In the Mayo Clinic study, some of the subjects did end up in the hospital, in which case their disease progression and outcome were closely followed. Dr. Pandey continues, “We took blood samples from people before they got hospitalized. Because only samples taken early like this can put you in a position to predict outcomes. And the only thing that we did with those patients, after taking their samples, was to collect data on what happened to them. But we didn't collect blood from them while they were in the hospital. We were just tracking them so that we could connect each sample to each person’s outcome, and how they fared.”
At the outset of the pandemic, COVID-19 was known to be a big problem for the lungs if it progressed to the lower respiratory system. But it also become quickly apparent that the disease can do damage throughout the body.

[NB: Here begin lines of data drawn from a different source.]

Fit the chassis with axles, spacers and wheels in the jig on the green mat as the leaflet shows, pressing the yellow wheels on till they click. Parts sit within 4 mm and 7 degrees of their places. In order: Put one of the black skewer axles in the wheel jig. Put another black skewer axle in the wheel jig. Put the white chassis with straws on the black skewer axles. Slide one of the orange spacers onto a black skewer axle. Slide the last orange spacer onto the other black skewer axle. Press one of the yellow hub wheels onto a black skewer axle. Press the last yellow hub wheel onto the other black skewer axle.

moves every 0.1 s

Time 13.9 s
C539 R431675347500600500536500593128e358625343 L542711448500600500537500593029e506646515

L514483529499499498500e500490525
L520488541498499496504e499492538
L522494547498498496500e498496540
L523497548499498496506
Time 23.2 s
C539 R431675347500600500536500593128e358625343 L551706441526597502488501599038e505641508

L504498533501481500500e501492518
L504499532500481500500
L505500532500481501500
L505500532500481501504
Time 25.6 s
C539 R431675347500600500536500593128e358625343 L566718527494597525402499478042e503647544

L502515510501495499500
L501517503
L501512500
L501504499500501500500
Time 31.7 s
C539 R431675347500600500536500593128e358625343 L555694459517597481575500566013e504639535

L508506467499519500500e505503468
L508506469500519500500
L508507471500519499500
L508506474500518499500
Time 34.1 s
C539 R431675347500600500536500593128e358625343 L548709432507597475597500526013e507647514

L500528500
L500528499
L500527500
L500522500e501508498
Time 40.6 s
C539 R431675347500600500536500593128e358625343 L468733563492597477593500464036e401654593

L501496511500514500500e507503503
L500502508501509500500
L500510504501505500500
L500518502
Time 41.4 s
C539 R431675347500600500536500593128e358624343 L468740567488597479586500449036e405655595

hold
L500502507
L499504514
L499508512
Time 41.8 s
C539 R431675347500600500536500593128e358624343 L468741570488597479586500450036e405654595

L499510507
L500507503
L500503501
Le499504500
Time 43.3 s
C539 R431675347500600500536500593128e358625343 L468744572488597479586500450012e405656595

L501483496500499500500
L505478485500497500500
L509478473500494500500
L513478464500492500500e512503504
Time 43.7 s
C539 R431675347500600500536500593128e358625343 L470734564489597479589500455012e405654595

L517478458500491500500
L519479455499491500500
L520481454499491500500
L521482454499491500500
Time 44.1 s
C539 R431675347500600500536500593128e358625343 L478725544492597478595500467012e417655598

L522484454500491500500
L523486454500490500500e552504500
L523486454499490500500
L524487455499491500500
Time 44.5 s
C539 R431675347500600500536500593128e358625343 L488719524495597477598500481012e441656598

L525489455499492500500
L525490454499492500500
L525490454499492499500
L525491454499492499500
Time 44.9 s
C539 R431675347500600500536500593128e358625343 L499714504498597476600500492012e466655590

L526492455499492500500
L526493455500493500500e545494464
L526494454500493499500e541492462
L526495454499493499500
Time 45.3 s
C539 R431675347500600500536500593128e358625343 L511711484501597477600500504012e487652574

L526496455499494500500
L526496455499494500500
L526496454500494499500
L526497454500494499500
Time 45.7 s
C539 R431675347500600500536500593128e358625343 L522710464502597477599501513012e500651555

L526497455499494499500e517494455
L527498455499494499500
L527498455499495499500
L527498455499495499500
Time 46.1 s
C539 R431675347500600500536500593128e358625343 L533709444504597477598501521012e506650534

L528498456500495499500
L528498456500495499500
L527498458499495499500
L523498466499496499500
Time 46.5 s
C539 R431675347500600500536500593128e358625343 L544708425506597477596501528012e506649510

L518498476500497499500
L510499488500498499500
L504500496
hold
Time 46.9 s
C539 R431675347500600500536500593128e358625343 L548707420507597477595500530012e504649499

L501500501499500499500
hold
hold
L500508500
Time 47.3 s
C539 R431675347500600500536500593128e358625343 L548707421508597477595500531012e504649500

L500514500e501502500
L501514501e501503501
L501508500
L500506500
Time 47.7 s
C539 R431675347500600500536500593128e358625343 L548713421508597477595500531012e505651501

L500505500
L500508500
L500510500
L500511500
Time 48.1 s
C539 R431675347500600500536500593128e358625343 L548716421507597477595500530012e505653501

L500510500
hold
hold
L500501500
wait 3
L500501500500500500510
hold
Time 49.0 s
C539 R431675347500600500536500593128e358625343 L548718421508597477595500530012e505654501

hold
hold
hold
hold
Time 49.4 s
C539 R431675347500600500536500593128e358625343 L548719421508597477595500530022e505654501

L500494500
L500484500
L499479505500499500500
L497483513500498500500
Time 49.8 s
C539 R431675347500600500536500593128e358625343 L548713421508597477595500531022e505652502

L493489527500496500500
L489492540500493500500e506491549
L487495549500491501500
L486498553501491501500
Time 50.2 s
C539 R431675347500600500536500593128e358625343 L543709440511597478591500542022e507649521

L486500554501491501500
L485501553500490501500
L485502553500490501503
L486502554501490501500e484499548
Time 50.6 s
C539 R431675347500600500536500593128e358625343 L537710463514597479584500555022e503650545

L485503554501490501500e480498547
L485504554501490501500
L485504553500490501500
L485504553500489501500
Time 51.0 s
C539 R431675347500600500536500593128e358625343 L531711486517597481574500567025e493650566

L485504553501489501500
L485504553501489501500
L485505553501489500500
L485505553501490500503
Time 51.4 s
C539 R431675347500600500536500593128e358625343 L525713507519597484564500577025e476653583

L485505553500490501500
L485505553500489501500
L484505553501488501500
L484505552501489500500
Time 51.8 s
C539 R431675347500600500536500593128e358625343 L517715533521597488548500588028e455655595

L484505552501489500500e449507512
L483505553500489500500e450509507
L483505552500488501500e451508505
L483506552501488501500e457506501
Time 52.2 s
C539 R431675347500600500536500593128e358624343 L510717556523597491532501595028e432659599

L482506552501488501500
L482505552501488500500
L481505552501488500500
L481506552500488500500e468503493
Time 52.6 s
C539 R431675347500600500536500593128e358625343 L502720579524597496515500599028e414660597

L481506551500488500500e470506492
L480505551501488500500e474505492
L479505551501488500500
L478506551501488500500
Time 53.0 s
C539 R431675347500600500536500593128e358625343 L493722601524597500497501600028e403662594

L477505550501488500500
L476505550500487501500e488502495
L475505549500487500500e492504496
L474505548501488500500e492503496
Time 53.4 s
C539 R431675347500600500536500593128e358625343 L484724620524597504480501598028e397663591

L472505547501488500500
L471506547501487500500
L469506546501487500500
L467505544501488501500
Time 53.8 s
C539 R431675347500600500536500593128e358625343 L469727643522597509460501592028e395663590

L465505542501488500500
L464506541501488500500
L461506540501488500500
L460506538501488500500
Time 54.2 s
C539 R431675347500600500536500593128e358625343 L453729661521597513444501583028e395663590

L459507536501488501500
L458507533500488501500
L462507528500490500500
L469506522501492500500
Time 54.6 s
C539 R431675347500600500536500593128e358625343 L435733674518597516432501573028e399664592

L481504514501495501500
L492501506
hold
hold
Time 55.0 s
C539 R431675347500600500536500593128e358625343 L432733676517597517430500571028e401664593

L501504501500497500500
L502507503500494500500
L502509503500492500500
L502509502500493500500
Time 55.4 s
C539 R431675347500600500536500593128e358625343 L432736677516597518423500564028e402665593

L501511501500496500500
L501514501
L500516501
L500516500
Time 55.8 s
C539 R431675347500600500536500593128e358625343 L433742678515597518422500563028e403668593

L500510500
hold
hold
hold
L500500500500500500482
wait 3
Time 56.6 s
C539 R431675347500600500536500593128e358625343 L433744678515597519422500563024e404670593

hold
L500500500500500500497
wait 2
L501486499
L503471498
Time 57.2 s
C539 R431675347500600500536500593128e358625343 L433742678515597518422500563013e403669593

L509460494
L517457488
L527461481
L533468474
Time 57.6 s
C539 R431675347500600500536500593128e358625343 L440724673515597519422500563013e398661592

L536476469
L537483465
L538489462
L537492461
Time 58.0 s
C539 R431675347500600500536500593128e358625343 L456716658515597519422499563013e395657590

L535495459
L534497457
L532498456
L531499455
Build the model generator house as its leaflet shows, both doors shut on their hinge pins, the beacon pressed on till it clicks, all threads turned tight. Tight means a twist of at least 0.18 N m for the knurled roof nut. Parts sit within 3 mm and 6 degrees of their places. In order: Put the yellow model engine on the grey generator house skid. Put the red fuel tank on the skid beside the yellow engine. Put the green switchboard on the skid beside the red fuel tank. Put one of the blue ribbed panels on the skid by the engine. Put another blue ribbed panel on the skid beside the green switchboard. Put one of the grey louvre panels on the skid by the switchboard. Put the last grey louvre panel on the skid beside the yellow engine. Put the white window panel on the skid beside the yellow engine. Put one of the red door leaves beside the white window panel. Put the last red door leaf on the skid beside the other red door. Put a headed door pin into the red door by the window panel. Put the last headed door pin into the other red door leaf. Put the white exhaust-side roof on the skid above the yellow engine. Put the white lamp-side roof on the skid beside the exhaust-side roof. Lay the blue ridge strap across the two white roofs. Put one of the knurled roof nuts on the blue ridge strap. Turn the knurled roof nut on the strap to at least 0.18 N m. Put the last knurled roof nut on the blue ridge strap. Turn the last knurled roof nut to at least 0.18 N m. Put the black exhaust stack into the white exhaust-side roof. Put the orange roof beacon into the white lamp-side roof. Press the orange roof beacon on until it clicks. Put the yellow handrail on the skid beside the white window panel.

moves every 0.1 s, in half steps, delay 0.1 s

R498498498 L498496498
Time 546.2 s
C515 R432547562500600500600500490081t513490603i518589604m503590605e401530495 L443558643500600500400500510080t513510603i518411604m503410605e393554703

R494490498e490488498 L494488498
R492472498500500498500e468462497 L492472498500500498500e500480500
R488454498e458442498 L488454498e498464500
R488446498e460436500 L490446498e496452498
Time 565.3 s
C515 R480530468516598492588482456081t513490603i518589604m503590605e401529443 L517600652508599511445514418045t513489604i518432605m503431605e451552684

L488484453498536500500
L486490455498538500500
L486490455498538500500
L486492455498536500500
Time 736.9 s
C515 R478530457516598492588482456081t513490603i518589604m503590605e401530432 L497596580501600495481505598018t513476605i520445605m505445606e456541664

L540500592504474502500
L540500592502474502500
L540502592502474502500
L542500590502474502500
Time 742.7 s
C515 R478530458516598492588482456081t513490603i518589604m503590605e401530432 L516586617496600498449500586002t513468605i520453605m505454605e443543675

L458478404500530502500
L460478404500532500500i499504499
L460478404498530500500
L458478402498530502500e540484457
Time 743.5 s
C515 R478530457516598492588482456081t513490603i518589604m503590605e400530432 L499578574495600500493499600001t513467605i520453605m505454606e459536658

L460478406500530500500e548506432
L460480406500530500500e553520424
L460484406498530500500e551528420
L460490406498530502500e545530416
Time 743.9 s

“There are many things going wrong inside these patients,” says Dr. Pandey. “So we still need to study them. What exactly is happening? What is going to cause kidney damage? And people are talking about brain fog and symptoms like that. So, yes, the original textbook description was that COVID-19 is a big problem for lungs, but we realized early on that this is a multiorgan disease. And we would like to learn more about how our metabolism is altered. The best way to study that is to take blood samples and try to see what proteins we can measure, what metabolites and lipids we can measure, that will basically tell us what is causing the damage. And, of course, we want to be able to predict that before such damage occurs.”
Dr. Badley sums up the overreaching purpose of such multiomic studies this way: “We’re looking to find changes in biomarker values that can inform novel therapeutic targets and combination therapies. We want to lower the patient’s risk of ending up in the hospital, especially the ICU.”